Корсарские корабли, входящие в порт, вывешивали флаги и вымпелы на мачтах, тем самым стремясь подчеркнуть свои подвиги и вызвать еще большее восхищение у местных[1381]
. Пираты не возвращались с пустыми руками, и несложно представить, как радовались люди их помпезному появлению, когда те устраивали роскошный банкет[1382]; рынок наполнялся дешевыми товарами и рабами, а проблемы с зерном решались в мгновение ока. Гази победно входили в порт под залпы пушек и военный марш, ведя за собой вражеские корабли и крича, что Всевышний «даровал вдосталь всего»[1383]. Их также встречали пальбой из орудий[1384]. Если же фортуна не улыбалась и добычи не было, корсары молча входили в порт с одним-единственным залпом[1385]. А если экипаж терял в походе реиса, он даже не поднимал флаг[1386].Набеги на сушу
Настала очередь разобрать и набеги на прибрежные территории («Газават» именует их «священной войной на суше»)[1387]
. Корсары нападали на поселения, изучив оборону средиземноморских побережий. Их набеги играли особо важную роль для работорговли. Однако продвижение вглубь материка идеально подходило не для парусников, а скорее для чектири. Их низкие палубы и малое водоизмещение позволяли легко подбираться к берегу на веслах. Так пиратам удавалось незаметно высадиться и застичь жертв врасплох.Впрочем, в XVII веке таких операций становится меньше[1388]
: центральные державы принимают серьезные меры для защиты своих берегов[1389]. Свое влияние оказывает и развитие парусников. Похоже, в последней четверти века порт Триполи в этом плане ушел на второй план[1390]. Парусники, заметные издалека из-за высоких палуб и мачт, обладали большим водоизмещением и не могли подходить к берегу, а потому экипажам приходилось (как в 1631 году во время нападения на Балтимор) прятаться за мысом, холмом или островом, а высадки совершать на шлюпках, и благоприятная возможность к этому имелась не всегда.Между тем правильный выбор цели определял успешность налета. Как можно догадаться, корсары еще до атаки высаживали на берег разведчиков и пристально следили за тем, что происходит, в подзорную трубу – любимый оптический прибор моряков[1391]

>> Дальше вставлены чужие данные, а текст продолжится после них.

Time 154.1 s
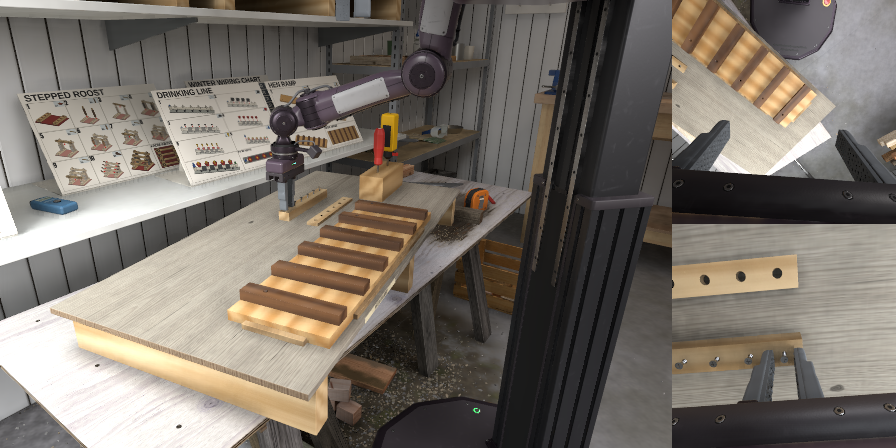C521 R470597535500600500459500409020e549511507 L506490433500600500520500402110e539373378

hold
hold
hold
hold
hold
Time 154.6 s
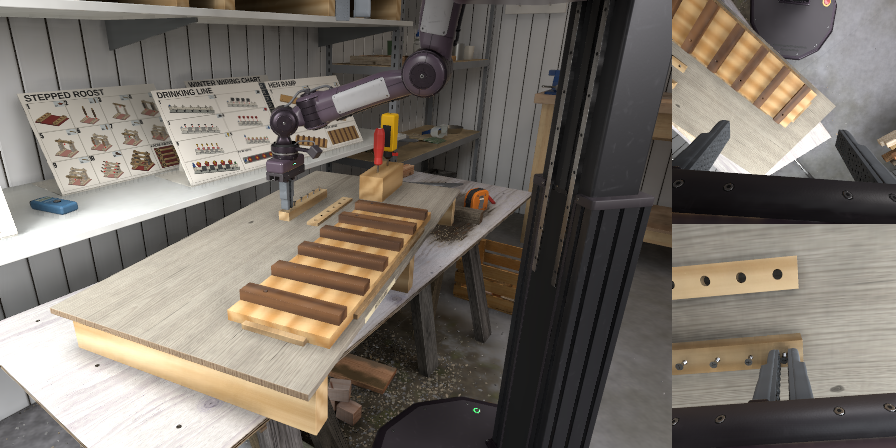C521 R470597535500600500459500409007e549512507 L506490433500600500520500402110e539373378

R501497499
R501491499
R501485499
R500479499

. Но опять же, непременным условием рейда было наличие беззащитного, богатого и многолюдного поселения. А перед тем, как напасть, пираты переодевались и проводили вылазку на берег, налаживали связь с местными и вызнавали, где спрятаны корабли, откуда лучше высаживаться, откуда приближаться к поселению, куда попытаются убежать жители и способны ли они оказать сильное сопротивление. Это могли сделать лишь те, кто хорошо владел здешним языком и знал местную культуру.У корсаров было бесценное преимущество: их часть эмигрировала из Европы. Как мы уже упоминали, мудехары, изгнанные из Испании, не пренебрегали грабежом родных селений, примкнув к корсарам в Магрибе. В разделе 1 мы рассказывали и о том, насколько трудно было отличить этих мудехаров от местных испанцев. Они не просто стремительно нападали на хорошо знакомые берега Арагона и Андалузии, скрыв бригантины среди скал или же закопав их в песок. Разбойники находили бывших мусульман, снова принявших христианство под гнетом испанцев[1392]

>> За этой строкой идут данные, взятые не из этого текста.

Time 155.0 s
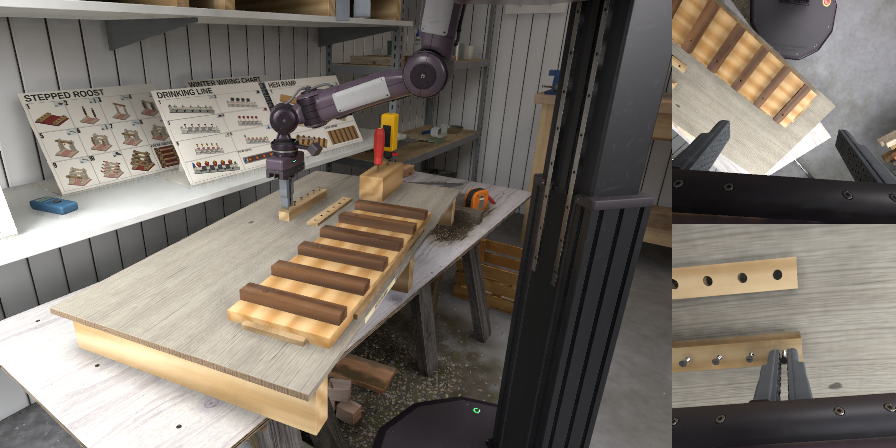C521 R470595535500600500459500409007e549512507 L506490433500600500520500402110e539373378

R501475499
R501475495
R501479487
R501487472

. В 1595 году они, пройдя к Теуладе, прикончили Антонио Вальеса и пленили его семью; убийцами оказались два пирата-мудехара, давние враги погибшего[1393]. Мудехары, жившие в Испании и прежде исповедовавшие ислам, заключали с мусульманами из Северной Африки союз против Габсбургов, насильно их крестивших, и это неудивительно. Они предоставляли корсарам укрытие, служили им проводниками и шпионами, а сами убегали в мир ислама, едва почувствовав гнет. В 1565 году инквизиция, преследуя муртадов, отступивших от ислама, порой даже обвиняла мудехаров в том, что те ловят христиан и продают их в рабство в Северную Африку. Однако возможно, что источником похожих обвинений послужили безосновательные подозрения, проистекающие из опасений, которые высказывал Фуркево, французский посол в Мадриде[1394].